You own a portfolio equally invested in a risk-free asset and two stocks. One of the stocks has a beta of 1.31 and the total portfolio is equally risky as the market. What must the beta be for the other stock in your portfolio?

Business · College · Mon Jan 18 2021

Answered on

If the portfolio is equally invested in a risk-free asset and two stocks, and the total portfolio is equally as risky as the market, it means the portfolio's beta equals the market beta (which is 1, since the market's beta is always considered 1).

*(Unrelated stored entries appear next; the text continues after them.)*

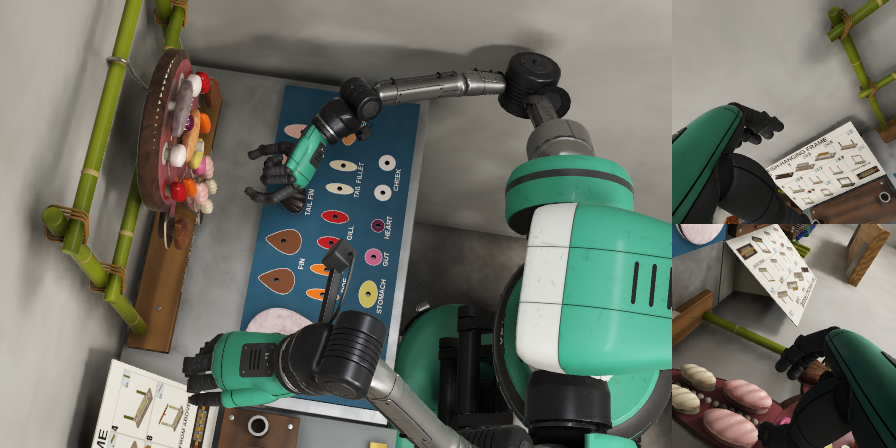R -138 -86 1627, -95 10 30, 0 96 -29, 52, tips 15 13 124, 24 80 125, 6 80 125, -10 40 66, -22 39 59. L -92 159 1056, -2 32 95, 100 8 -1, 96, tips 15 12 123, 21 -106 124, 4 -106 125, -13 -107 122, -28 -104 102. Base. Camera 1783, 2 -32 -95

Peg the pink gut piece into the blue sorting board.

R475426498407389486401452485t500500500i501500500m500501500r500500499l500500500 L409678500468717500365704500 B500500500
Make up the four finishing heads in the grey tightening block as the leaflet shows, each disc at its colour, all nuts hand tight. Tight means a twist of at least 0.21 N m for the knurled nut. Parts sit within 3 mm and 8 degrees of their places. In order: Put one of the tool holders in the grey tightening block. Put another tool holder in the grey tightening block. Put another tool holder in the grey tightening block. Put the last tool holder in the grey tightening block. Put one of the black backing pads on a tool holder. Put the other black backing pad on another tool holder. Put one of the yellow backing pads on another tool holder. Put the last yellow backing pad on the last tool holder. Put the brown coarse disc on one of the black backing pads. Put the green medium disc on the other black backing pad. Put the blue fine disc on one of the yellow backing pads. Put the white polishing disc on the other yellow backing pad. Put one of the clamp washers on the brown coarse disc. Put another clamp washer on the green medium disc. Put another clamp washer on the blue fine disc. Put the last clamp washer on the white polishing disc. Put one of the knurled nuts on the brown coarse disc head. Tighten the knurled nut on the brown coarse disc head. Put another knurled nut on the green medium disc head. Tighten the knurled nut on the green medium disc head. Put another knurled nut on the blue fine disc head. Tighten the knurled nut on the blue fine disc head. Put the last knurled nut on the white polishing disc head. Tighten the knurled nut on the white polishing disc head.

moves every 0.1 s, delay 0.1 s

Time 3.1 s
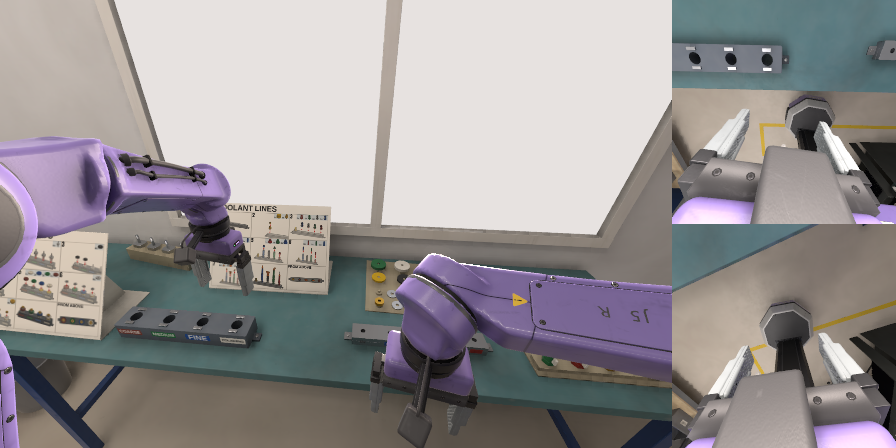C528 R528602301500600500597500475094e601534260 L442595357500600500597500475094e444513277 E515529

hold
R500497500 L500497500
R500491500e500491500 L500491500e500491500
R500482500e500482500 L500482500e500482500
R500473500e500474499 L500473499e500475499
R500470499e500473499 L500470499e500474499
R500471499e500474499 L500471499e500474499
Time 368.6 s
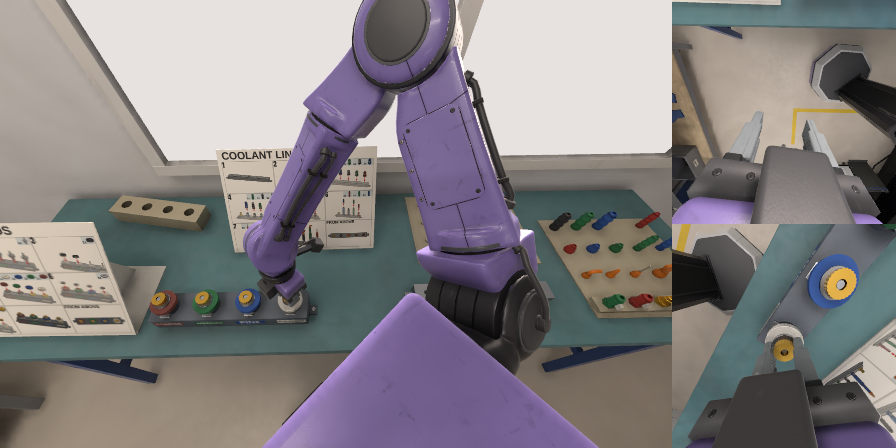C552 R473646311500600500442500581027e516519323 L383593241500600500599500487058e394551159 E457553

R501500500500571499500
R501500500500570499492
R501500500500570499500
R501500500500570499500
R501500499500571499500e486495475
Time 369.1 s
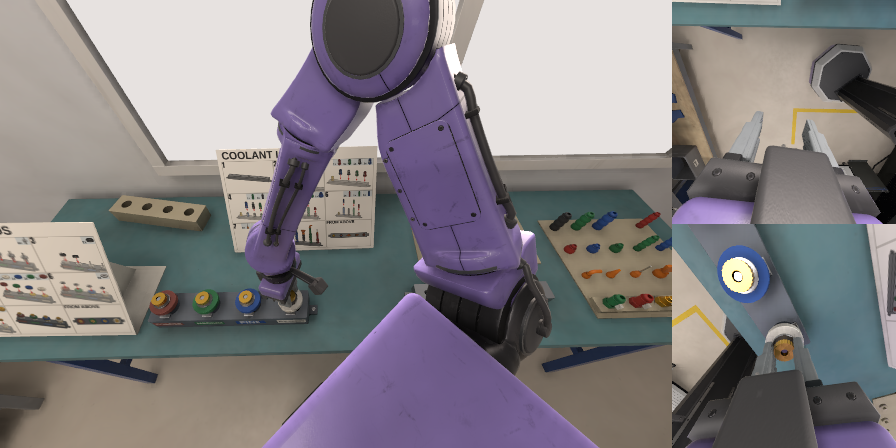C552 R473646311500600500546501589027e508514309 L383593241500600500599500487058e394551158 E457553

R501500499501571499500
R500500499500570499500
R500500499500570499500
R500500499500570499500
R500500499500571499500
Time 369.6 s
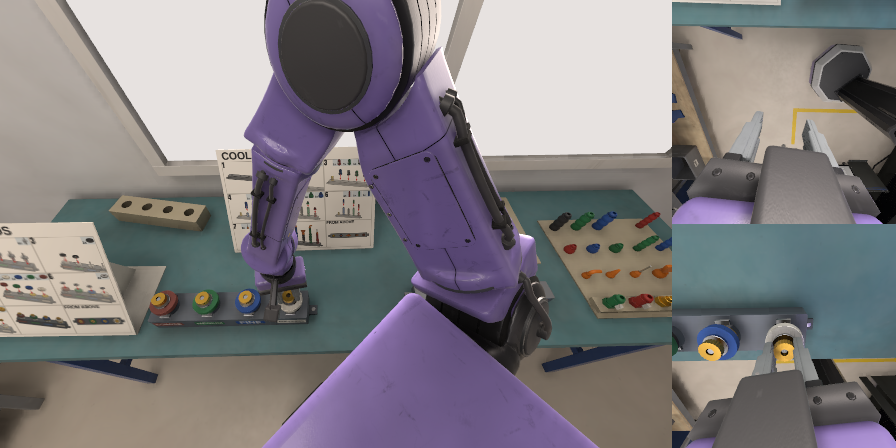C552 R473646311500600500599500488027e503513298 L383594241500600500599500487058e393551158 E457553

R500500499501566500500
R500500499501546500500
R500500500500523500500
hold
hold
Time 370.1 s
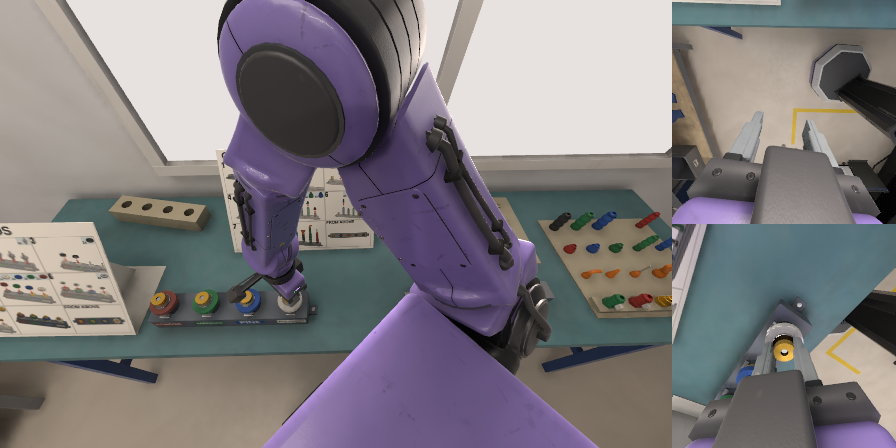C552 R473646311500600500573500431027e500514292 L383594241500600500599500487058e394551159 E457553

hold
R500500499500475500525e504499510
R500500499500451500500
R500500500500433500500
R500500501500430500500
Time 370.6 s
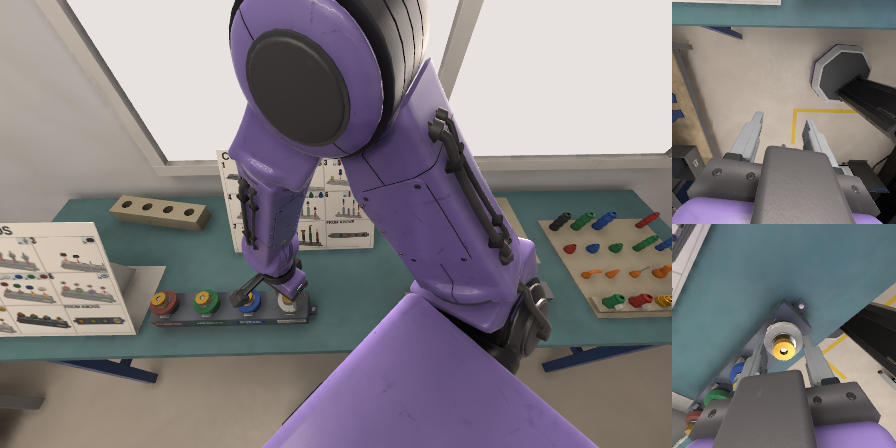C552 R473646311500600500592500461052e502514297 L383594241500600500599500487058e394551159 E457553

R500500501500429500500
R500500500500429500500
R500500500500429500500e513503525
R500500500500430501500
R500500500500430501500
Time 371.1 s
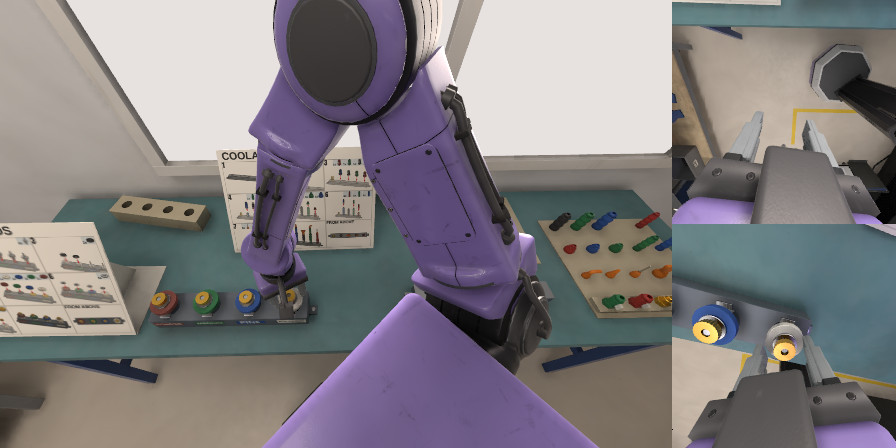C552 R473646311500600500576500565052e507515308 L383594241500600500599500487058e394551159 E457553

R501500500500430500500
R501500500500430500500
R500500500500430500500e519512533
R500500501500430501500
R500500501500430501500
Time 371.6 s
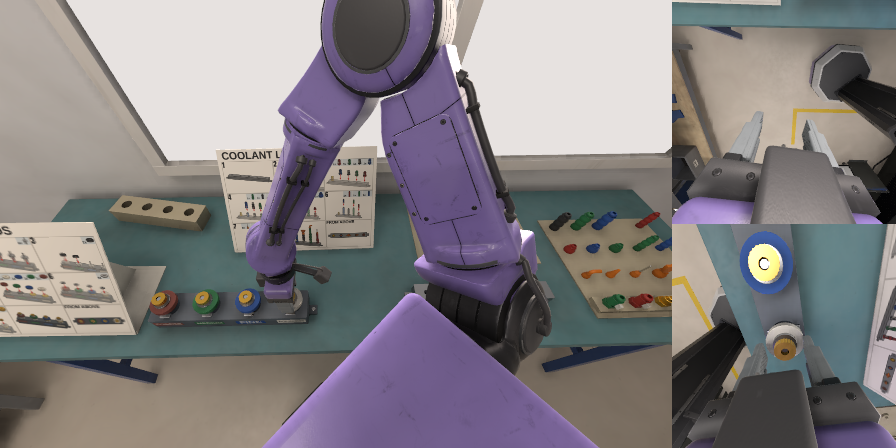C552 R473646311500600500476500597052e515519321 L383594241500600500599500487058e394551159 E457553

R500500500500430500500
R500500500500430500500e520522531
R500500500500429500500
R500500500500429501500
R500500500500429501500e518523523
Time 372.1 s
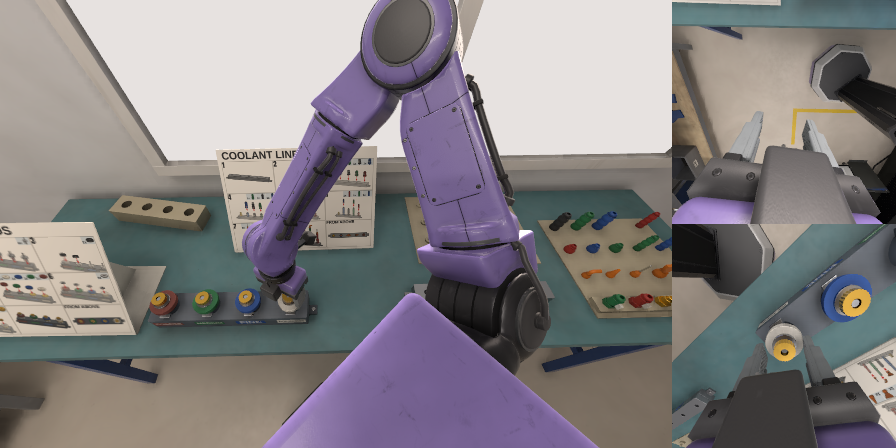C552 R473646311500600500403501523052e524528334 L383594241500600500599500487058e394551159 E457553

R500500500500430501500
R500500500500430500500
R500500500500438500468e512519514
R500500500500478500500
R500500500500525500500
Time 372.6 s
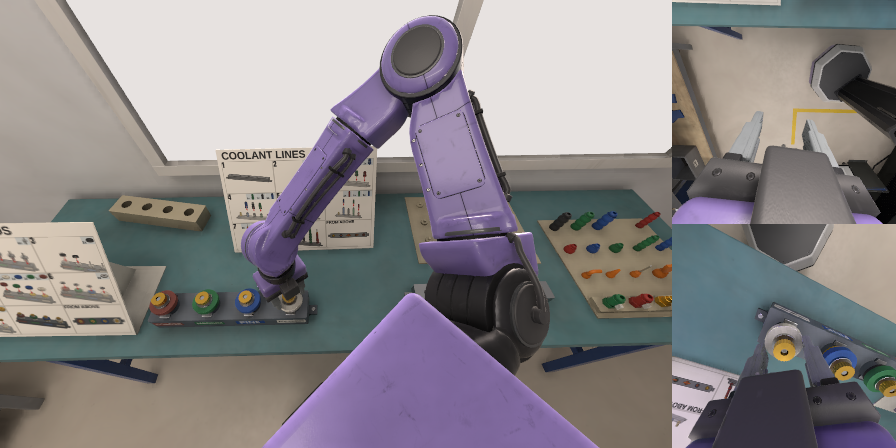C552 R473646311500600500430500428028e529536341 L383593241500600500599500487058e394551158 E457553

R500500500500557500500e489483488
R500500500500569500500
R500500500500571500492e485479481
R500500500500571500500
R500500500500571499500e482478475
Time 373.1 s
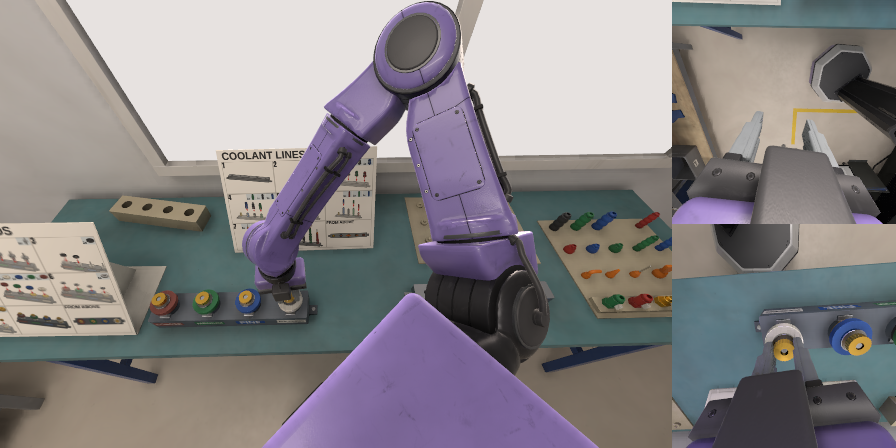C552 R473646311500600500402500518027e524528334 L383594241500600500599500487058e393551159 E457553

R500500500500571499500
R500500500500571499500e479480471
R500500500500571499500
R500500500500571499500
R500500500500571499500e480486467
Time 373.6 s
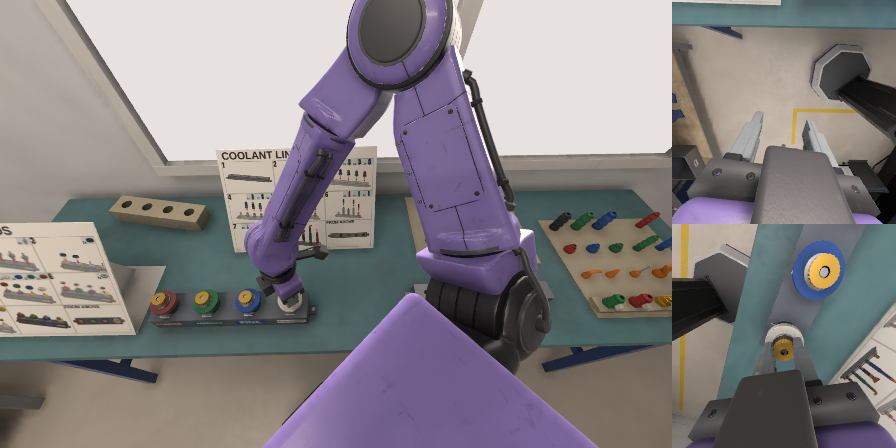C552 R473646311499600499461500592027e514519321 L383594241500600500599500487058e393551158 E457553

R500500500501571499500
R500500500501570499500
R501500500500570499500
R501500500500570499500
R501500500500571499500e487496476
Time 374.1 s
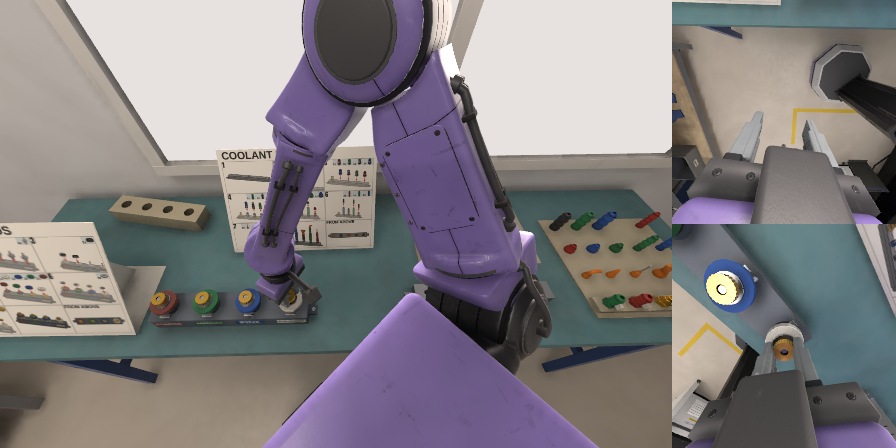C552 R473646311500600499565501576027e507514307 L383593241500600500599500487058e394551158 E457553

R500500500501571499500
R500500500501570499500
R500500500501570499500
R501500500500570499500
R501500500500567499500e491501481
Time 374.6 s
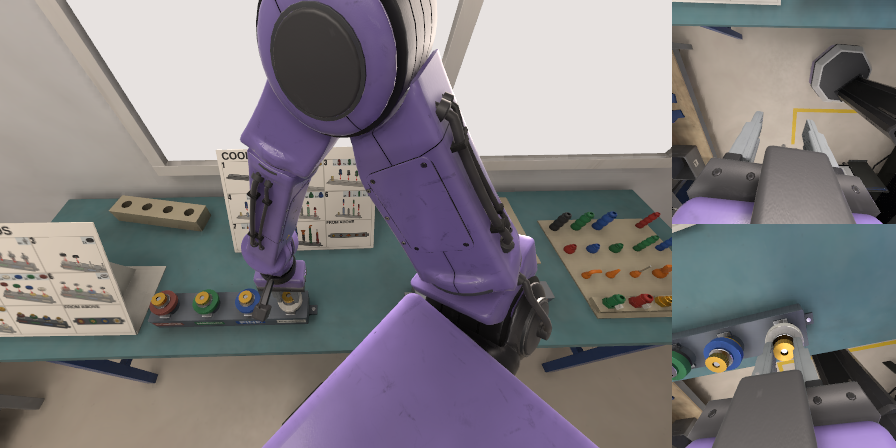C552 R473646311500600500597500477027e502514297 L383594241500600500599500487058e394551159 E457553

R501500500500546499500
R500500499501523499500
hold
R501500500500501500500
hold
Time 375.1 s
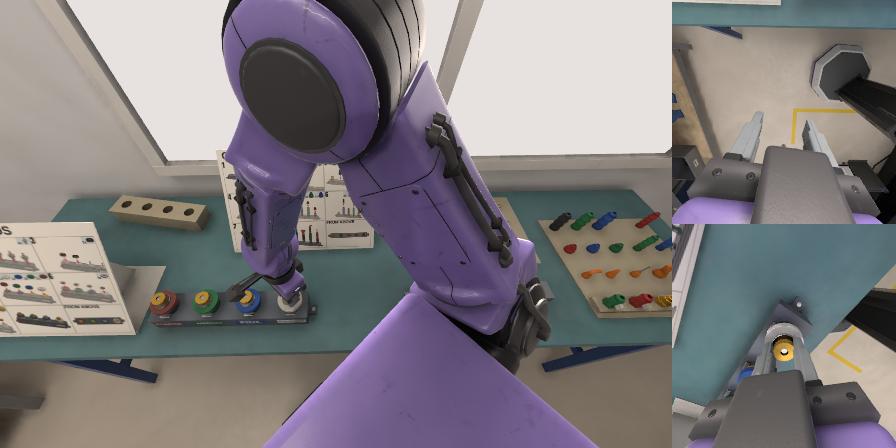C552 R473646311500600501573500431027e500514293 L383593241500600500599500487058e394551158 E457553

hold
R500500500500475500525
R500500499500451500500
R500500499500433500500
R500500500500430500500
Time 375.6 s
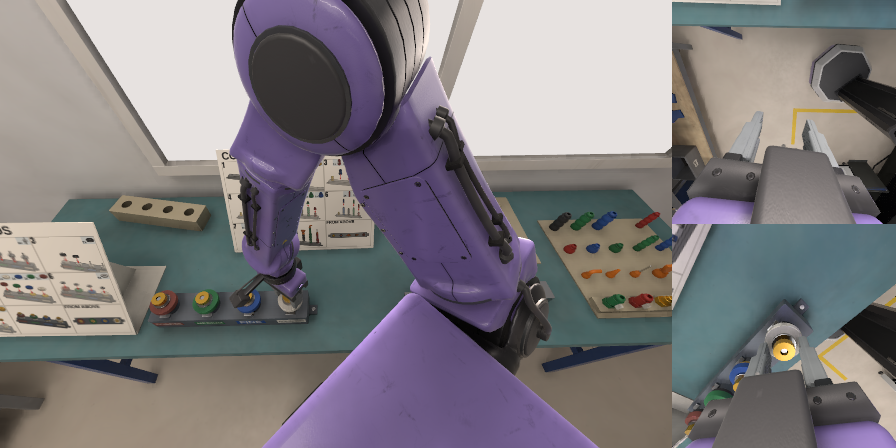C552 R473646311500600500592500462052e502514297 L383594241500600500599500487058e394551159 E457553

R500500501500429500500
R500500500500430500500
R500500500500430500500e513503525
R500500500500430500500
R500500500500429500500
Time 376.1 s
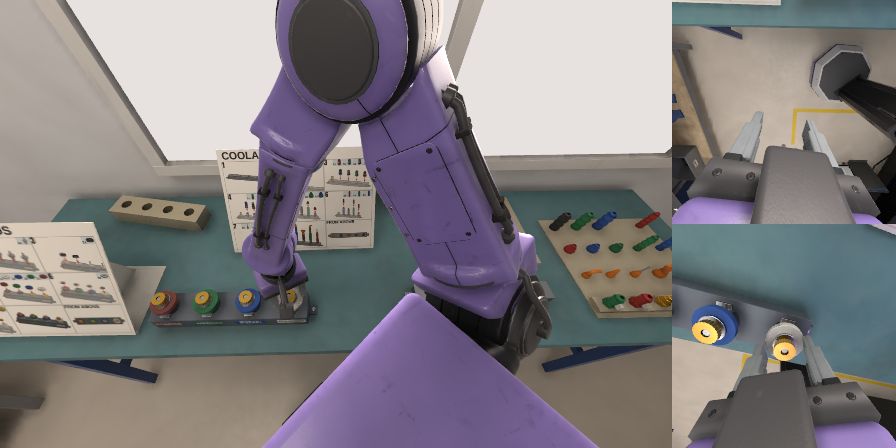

Given that one stock has a beta of 1.31, and the portfolio is equally as risky as the market, we can use the beta of the risk-free asset and the two stocks to calculate the beta of the other stock.

Let the beta of the other stock be β.


The portfolio consists of:

Risk-free asset (beta = 0),

Stock with beta = 1.31, and

The other stock with an unknown beta = β.

The portfolio beta is a weighted average of the betas of its components:

Portfolio beta = Weight of asset 1 × Beta of asset 1 + Weight of asset 2 × Beta of asset 2 + 

Weight of asset 3×Beta of asset 3

Since the portfolio is equally invested:

Portfolio beta = 1/3 × 0 + 1/3 × 1.31 + 1/3 × β.

Given that the portfolio beta equals the market beta (which is 1):

1 = 1/3 × 1.31 + 1/3 × β.

Solving for β:

1 = 0.437 + 1/3 × β

2/3 = 1/3 × β

β = 2

Therefore, the beta for the other stock in the portfolio must be β=2.